Другими словами, каждый лоток должен быть масштабирован неравномерно в логарифмическом масштабе, тогда как вы масштабируете их равномерно с помощью «area under hist». В качестве исправления вы можете сделать следующее:

 # make a histrogram with a log10 x-axis plt.subplot( 1, 2, 2 ) # equally sized bins (in log10-scale) bins_log10 = np.logspace( np.log10( samples.min() ), np.log10( samples.max() ), N_bins ) counts, bin_edges, ignored = plt.hist( samples, bins_log10, histtype='stepfilled', label='histogram' ) # calculate length of each bin len_bin_log = np.zeros([bins_log10.size,]) for ii in range( counts.size): len_bin_log[ii] = (bin_edges[ii+1]-bin_edges[ii]) # get pdf-values for log10 - spaced intervals # x_fit_log = np.logspace( np.log10( samples.min()), np.log10( samples.max()), N_bins ) samples_fit_log = scipy.stats.lognorm.pdf( bins_log10, shape, loc=loc, scale=scale ) # oplot fit into histogram plt.plot(bins_log10 , np.multiply(samples_fit_log,len_bin_log)*sum(counts), label='fitted and area-scaled PDF', linewidth=2 ) plt.xscale( 'log' ) plt.xlim( bin_edges.min(), bin_edges.max() ) # plt.legend() plt.show() 

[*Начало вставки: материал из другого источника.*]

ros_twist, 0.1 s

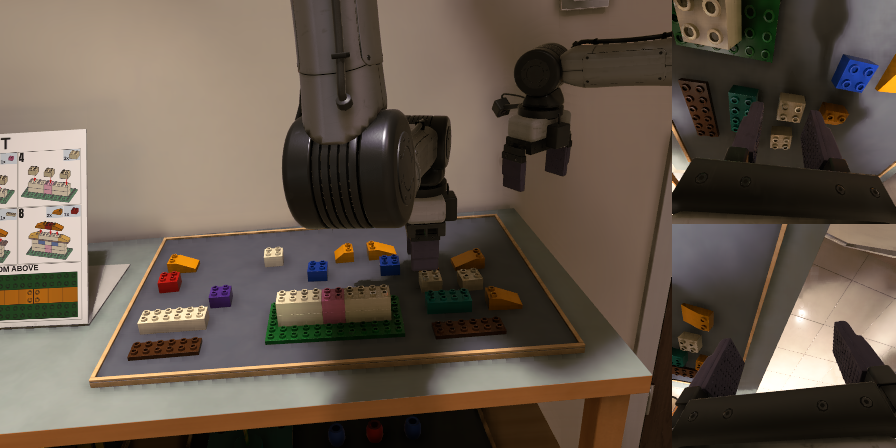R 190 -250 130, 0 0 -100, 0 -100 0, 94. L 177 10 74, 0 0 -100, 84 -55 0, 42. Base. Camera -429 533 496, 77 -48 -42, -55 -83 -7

Также вы можете также рассмотреть возможность изменения метода масштабирования в линейном масштабе аналогичным образом. На самом деле вам не нужно аккумулировать область, просто несколько плотность по размеру бункера, а затем по общему количеству выборок.

Обновить

Мне приходило в голову, что мой нынешний подход к оценке вероятности в ящиках может быть не самым точным. Оценка с образцом в средней точке может быть более точной, так как кривые pdf являются вогнутыми.

  • Попытка разобрать текстовые файлы в python для анализа данных
  • Интерполируя трехмерную поверхность, известную своими угловыми узлами, и раскрашивая ее цветовой схемой
  • scipy.optimize.linprog не может найти допустимую отправную точку, несмотря на то, что существует реальный ответ
  • Сохранение и загрузка Python dict с помощью savemat приводит к ошибке
  • Scipy curvefit RuntimeError: Оптимальные параметры не найдены: количество вызовов функции достигло maxfev = 1000
  • Стандартное отклонение / погрешность линейной регрессии
  • Как подключить прерывистые кривые в matplotlab, scipy или etc
  • Трассировка предупреждений / ошибок Python на номер строки в numpy и scipy
  •  
    Interesting Posts for Van-Lav
    Python - лучший язык программирования в мире.